The 1970's stagflation, caused largely by the OPEC created oil supply shock, was effectively artificial in terms of its creation.

A combination of aggressive monetary policy courtesy of the Paul Volker-led Federal Reserve, and an increase in the oil supply resulting from more domestic drilling led the US economy to get back on a growth trajectory with a disinflationary backdrop after just a few years.

I contend that this will not be the case with today's stagflationary environment.

The current labor supply shock is largely demographically driven and has been a long time in the making. Covid wasn't the cause, but certainly served as an accelerant.

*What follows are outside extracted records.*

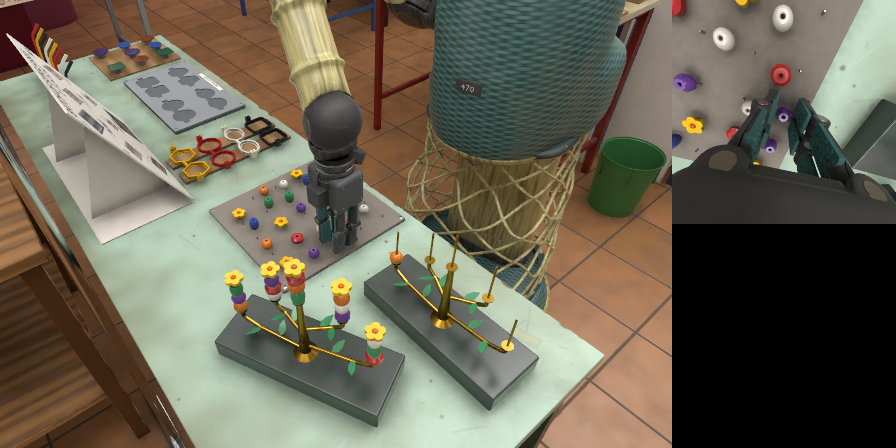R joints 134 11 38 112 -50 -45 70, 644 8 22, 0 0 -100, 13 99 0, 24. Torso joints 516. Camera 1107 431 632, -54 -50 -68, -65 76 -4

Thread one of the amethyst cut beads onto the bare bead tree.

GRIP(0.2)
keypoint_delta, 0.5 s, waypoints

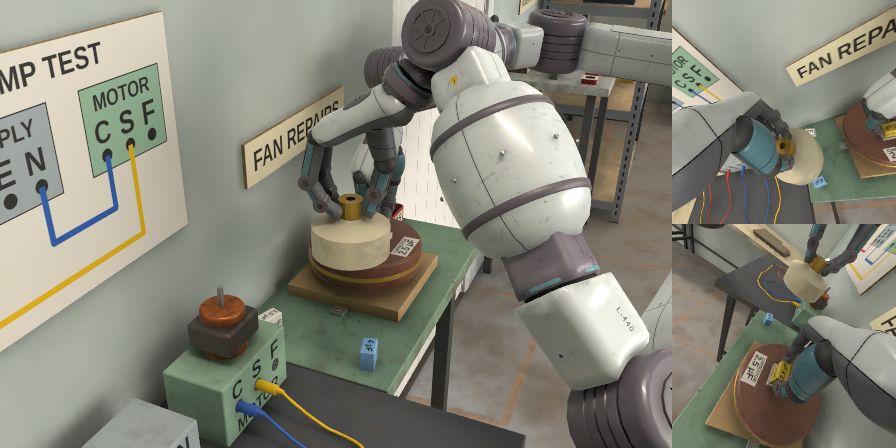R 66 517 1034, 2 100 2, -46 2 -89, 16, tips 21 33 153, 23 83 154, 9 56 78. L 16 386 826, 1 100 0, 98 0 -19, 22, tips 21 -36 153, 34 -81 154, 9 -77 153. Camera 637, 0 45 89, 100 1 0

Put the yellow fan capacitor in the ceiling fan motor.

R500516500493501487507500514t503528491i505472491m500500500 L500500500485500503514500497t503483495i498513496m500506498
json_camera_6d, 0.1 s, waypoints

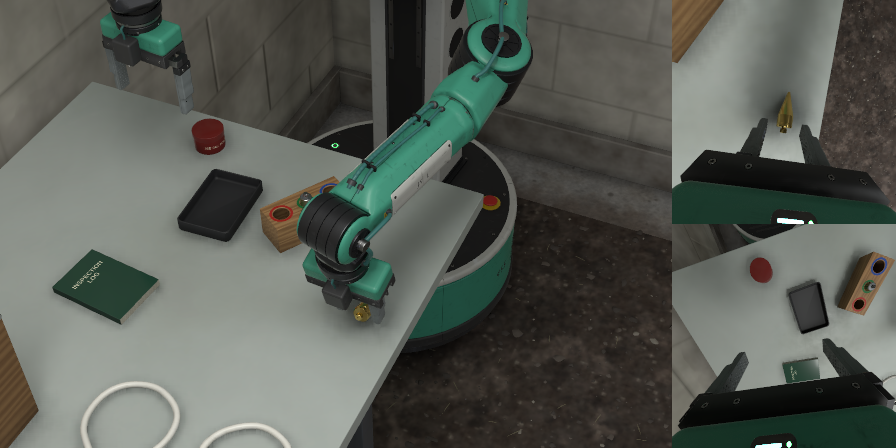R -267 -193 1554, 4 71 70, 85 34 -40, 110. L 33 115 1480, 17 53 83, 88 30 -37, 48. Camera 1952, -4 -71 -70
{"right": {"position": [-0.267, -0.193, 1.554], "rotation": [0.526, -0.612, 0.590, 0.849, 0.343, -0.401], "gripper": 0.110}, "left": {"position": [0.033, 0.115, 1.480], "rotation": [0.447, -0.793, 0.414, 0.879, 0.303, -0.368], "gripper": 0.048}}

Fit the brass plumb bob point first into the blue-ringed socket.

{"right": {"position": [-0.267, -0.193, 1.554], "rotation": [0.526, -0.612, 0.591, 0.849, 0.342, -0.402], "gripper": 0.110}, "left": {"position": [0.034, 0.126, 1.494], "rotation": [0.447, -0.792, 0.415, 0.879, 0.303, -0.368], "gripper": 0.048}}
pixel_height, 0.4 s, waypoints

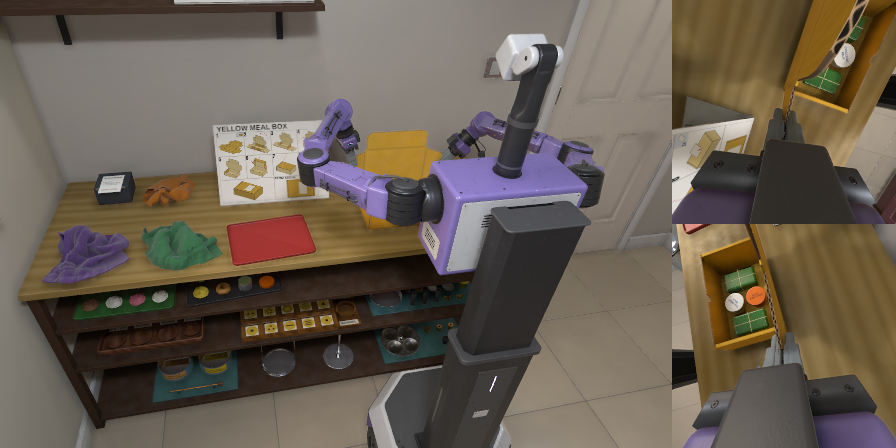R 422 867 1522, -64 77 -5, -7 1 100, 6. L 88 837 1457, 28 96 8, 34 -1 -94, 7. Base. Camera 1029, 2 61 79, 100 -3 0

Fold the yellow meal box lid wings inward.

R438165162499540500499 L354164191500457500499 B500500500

Retirement related declines in the labor force became noteworthy beginning around 2012 when the first of the baby boomers started turning 65 at a rate of approximately 10,000 per day in the US. The pace of boomers turning 65 has picked up over the last decade, now pacing at roughly 12,000 per day. 📈

As you can see from the chart below, we are currently at the peak of boomers turning 65 and that level will persist for a number of years before starting to decline around the end of decade.

That's a lot of folks leaving the workforce.

In my opinion, we as a society must deal with this dynamic head on, by aggressively investing in productivity enhancing technology as well as policies that will encourage aging workers to remain in the labor force longer.

Until then, I expect to see continued upward pressure on labor costs as the workforce continues to age and to age-out.